Я на правую руку надела
Перчатку с левой руки.
Показалось, что много ступеней,
А я знала – их только три!
Между кленов шепот осенний
Попросил: «Со мною умри!
Я обманут моей унылой,
Переменчивой, злой судьбой».
Я ответила: «Милый, милый!
И я тоже. Умру с тобой...»
Это песня последней встречи.
Я взглянула на темный дом.
Только в спальне горели свечи
Равнодушно-желтым огнем.
29 сентября 1911Царское Село ...
«Рассказывали и то, как однажды важный и торжественный Вячеслав Иванов, прослушав короткое стихотворение юной, почти еще неизвестной поэтессы,– стихотворение, где выделялись две строчки:
Я на правую руку надела
Перчатку с левой руки…
встал и в волнении воскликнул:
– Анна Андреевна, знаете ли вы, что в этой вашей «перчатке» начинается новая страница в русской поэзии?

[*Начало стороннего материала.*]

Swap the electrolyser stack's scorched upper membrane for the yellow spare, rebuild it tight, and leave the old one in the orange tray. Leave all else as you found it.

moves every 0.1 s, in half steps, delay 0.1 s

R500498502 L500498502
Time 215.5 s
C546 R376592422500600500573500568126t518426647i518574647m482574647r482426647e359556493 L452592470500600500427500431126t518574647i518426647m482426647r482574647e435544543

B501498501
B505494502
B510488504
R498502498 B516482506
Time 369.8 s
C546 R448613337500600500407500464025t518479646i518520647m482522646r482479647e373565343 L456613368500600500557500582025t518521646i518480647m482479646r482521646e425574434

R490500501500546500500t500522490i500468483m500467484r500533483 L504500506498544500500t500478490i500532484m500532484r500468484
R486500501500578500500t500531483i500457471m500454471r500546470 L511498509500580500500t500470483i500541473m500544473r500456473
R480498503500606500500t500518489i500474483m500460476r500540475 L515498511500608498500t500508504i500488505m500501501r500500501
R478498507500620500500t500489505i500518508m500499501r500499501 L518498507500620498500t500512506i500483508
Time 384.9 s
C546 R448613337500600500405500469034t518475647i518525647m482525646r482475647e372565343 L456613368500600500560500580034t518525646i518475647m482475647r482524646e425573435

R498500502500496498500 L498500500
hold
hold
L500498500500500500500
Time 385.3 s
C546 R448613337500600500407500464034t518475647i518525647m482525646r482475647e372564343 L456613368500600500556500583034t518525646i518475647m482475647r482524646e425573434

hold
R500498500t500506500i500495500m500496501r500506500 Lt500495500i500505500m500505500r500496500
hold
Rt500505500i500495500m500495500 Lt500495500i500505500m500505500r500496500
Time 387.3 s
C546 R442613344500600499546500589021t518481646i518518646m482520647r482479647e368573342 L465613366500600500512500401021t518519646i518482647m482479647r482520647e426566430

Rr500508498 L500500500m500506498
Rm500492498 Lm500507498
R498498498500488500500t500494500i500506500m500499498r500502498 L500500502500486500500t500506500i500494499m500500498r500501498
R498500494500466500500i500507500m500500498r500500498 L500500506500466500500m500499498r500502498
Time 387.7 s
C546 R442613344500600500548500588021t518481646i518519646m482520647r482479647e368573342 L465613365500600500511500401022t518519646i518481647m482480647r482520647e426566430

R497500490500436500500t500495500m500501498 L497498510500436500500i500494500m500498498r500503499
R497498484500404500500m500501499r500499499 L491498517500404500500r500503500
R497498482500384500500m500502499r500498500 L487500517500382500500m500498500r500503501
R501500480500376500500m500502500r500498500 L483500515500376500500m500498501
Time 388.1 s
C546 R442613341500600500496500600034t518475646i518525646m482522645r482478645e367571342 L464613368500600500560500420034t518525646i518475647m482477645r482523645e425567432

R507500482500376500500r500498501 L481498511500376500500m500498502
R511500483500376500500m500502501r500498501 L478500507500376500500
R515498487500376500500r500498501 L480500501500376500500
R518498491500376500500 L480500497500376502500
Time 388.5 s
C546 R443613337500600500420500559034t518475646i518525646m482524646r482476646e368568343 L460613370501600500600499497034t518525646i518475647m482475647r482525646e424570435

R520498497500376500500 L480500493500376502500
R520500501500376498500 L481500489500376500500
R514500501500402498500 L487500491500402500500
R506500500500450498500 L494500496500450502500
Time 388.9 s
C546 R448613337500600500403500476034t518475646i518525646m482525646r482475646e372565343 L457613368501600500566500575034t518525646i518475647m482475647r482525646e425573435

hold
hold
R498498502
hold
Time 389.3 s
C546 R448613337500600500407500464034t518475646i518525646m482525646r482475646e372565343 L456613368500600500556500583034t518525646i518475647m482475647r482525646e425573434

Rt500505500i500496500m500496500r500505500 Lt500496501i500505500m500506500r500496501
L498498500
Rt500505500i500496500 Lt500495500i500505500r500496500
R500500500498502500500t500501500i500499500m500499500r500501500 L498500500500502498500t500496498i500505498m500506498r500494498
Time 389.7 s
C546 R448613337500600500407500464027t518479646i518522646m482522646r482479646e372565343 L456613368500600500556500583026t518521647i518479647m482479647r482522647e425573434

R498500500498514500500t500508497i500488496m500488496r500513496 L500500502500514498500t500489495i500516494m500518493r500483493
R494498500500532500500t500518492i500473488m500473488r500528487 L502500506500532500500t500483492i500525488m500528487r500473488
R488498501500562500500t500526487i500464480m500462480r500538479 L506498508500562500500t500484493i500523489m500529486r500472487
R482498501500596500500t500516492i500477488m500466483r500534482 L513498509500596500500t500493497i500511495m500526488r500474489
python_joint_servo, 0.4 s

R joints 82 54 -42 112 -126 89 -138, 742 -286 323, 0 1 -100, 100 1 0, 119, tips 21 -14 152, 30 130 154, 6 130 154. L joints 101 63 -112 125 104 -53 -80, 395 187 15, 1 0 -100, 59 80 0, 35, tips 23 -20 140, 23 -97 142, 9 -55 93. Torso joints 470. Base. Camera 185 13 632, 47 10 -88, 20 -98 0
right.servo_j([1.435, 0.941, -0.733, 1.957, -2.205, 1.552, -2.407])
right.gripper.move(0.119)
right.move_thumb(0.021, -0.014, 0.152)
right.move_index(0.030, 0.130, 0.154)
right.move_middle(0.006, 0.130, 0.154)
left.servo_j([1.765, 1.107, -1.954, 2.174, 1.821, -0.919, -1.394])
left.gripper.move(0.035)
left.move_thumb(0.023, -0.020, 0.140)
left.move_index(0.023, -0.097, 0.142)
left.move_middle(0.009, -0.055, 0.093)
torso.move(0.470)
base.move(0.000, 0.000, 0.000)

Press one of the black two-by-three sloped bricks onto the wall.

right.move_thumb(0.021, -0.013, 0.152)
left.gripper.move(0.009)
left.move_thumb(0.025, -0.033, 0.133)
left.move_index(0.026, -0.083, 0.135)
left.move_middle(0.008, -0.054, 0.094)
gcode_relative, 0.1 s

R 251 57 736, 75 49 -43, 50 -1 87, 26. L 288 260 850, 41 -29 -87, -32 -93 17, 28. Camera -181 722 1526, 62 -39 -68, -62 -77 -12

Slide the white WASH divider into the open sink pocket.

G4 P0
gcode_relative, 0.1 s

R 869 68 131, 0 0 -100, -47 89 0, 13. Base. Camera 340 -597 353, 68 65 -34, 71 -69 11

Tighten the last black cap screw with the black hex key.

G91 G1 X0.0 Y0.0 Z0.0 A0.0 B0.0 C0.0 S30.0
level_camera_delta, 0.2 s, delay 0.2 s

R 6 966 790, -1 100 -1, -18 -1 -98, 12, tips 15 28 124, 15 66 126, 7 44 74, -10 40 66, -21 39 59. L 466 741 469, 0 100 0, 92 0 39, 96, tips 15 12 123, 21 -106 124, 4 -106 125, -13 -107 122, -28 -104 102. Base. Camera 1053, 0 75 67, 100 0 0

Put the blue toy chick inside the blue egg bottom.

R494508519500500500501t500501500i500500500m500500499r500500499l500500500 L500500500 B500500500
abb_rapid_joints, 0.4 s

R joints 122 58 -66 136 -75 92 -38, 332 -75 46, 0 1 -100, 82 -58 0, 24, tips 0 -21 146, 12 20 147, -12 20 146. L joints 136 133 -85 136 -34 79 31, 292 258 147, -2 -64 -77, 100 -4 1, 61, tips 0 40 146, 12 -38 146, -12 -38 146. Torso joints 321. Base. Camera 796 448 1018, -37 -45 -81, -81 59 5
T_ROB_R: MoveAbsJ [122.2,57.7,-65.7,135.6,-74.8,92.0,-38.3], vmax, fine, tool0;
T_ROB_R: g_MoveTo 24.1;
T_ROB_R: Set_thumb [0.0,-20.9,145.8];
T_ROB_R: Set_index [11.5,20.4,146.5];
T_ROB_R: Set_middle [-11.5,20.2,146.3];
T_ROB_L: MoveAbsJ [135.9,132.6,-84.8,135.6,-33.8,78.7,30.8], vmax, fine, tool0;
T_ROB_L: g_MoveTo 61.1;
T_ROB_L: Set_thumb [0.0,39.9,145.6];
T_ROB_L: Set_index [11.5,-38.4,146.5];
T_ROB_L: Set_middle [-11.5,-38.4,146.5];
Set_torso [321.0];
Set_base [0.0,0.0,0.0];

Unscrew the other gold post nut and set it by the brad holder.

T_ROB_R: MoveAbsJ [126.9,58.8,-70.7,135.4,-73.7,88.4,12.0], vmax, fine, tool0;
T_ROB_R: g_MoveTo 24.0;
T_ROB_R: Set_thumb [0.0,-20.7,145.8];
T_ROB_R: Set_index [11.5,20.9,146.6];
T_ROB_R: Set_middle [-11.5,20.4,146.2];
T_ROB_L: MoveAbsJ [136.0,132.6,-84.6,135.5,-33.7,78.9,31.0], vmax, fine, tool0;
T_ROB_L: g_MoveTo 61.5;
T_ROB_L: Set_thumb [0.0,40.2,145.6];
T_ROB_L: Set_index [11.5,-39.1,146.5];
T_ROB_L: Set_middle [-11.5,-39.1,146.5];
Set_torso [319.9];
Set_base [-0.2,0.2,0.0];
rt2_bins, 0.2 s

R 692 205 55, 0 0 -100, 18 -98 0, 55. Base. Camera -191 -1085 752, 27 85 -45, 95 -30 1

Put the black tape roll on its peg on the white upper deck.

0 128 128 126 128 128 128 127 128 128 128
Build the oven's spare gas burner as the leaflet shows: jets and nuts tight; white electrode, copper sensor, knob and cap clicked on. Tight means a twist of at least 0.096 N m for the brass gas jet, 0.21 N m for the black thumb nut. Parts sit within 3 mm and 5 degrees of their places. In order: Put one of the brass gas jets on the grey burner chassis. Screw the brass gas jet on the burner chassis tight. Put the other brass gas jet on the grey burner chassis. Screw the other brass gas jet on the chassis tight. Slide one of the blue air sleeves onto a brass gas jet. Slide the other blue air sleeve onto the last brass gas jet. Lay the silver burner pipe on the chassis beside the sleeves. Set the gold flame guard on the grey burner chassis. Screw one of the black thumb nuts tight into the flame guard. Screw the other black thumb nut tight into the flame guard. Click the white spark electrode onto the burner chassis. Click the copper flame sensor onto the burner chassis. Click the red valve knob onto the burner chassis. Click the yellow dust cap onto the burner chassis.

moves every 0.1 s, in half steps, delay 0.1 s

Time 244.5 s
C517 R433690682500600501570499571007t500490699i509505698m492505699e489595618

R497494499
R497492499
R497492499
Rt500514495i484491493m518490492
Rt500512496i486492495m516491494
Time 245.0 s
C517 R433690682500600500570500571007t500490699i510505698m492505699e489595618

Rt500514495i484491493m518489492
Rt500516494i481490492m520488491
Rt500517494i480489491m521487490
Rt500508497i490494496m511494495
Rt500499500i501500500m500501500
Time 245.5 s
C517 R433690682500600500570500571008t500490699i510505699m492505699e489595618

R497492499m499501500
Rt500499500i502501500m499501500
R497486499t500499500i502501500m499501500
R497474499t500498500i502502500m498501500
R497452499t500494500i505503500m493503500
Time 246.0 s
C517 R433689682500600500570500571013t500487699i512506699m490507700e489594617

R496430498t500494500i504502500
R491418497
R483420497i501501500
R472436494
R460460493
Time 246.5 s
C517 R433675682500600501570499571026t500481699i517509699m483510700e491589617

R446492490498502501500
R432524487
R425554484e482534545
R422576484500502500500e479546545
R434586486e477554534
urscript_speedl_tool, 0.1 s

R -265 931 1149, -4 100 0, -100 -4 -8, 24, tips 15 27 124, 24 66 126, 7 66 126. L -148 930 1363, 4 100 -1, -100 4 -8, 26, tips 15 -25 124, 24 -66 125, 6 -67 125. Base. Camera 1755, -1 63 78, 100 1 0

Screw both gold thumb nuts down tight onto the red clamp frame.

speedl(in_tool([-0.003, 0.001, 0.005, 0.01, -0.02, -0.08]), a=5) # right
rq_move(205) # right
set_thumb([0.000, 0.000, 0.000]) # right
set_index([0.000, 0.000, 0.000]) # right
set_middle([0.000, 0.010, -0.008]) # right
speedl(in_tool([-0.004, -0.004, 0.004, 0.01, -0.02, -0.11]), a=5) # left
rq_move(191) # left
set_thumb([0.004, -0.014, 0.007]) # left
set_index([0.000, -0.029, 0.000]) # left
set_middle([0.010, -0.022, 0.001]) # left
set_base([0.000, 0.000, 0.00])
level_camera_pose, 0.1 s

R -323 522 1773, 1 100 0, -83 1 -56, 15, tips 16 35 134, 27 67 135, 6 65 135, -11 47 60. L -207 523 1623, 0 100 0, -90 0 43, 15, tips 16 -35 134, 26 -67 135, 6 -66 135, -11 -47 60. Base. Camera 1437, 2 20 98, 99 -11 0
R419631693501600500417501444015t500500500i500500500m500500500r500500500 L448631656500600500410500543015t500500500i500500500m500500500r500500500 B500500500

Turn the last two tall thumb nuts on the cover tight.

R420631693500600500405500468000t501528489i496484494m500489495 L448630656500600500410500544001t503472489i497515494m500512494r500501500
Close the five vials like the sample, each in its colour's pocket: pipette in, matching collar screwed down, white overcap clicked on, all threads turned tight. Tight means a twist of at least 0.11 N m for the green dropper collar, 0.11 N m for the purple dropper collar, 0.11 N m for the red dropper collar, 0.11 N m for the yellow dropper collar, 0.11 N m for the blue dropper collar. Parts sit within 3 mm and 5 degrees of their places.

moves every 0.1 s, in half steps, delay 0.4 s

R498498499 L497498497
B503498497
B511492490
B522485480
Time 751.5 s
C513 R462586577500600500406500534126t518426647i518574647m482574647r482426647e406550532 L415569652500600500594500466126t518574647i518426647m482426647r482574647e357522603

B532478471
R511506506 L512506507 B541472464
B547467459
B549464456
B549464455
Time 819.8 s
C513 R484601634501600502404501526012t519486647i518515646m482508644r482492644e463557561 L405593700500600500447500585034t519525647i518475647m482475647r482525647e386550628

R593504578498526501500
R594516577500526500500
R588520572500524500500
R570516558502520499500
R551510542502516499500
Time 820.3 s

Если я решаюсь об этом последнем эпизоде снова напомнить, то потому, что он для ахматовской поэзии чрезвычайно значителен. Можно спорить с Вячеславом Ивановым о том, действительно ли с Ахматовой открылась какая-то «страница», но что, обратив на «перчатку» внимание, он попал, как говорится, в самую точку,– в этом нет никакого сомнения.